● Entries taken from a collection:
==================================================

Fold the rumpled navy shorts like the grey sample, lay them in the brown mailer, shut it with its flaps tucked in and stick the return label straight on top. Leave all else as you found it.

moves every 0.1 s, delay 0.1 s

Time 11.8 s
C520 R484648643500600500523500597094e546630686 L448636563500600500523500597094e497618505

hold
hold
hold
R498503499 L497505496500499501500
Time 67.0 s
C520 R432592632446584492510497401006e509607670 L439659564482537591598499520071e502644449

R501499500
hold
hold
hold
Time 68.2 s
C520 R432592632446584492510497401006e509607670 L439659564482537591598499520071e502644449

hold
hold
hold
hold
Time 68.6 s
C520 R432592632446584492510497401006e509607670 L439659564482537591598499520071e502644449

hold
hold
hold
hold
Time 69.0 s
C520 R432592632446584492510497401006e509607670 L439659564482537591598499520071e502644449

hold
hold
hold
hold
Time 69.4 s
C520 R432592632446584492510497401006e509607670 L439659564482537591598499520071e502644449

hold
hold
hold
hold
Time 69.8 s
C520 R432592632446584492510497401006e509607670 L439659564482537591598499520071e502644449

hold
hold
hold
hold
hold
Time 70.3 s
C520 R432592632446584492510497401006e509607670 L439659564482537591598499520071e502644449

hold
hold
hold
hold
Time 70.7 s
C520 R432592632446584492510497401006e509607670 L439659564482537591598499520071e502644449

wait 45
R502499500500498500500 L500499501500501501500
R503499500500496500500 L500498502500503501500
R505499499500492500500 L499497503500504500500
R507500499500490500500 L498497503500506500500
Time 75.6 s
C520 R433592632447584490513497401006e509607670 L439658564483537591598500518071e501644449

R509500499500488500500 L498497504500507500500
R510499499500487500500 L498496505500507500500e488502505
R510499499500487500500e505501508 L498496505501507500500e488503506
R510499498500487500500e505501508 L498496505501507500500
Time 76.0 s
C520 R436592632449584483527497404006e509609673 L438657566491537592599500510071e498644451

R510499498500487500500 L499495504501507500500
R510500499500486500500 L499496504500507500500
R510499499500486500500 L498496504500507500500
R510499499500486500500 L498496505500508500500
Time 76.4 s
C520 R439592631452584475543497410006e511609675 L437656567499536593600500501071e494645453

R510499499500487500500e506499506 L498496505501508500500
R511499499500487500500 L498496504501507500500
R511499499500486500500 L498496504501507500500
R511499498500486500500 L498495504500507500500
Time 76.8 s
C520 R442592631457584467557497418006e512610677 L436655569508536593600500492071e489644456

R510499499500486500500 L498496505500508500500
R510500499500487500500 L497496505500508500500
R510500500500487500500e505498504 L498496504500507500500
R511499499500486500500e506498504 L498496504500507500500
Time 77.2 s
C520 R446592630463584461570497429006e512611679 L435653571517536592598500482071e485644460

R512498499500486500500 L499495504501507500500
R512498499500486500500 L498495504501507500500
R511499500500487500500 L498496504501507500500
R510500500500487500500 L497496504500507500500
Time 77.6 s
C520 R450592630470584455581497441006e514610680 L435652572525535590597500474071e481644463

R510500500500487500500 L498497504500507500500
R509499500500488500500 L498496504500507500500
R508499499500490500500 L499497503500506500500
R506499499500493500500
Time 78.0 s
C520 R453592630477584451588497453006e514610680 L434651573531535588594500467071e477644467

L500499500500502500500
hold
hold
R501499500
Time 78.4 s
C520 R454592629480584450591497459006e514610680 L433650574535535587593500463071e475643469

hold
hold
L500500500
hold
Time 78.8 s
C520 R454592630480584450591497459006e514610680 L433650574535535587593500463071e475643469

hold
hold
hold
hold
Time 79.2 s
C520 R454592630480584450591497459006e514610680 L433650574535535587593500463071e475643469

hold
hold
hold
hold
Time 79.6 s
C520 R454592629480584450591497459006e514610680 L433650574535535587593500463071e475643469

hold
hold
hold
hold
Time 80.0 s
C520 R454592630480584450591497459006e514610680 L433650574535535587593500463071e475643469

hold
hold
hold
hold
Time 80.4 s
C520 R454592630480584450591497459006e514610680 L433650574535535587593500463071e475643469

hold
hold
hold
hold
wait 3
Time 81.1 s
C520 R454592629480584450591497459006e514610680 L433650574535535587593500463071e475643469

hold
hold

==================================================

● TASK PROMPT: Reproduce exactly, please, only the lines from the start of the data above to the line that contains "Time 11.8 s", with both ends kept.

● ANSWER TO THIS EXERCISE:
Fold the rumpled navy shorts like the grey sample, lay them in the brown mailer, shut it with its flaps tucked in and stick the return label straight on top. Leave all else as you found it.

moves every 0.1 s, delay 0.1 s

Time 11.8 s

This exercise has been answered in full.